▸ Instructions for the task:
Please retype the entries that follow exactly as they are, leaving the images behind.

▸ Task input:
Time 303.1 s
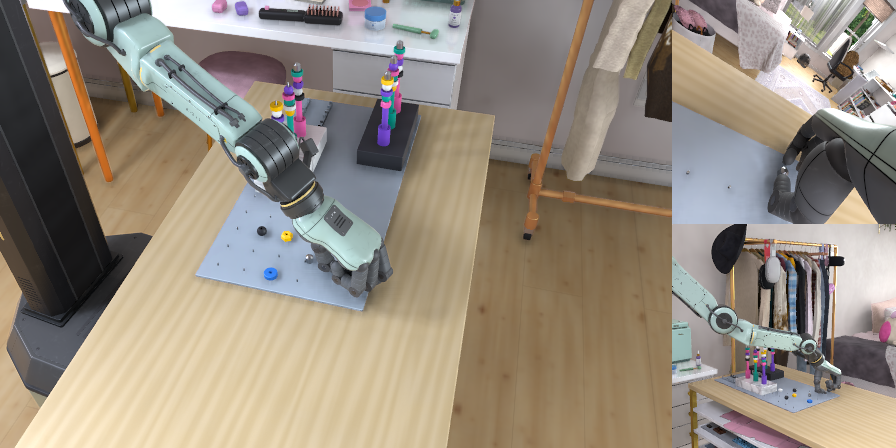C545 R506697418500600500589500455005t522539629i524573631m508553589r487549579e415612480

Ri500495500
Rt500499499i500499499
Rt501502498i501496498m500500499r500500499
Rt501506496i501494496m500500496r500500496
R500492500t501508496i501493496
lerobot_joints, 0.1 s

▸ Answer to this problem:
Time 303.1 s
C545 R506697418500600500589500455005t522539629i524573631m508553589r487549579e415612480

Ri500495500
Rt500499499i500499499
Rt501502498i501496498m500500499r500500499
Rt501506496i501494496m500500496r500500496
R500492500t501508496i501493496
lerobot_joints, 0.1 s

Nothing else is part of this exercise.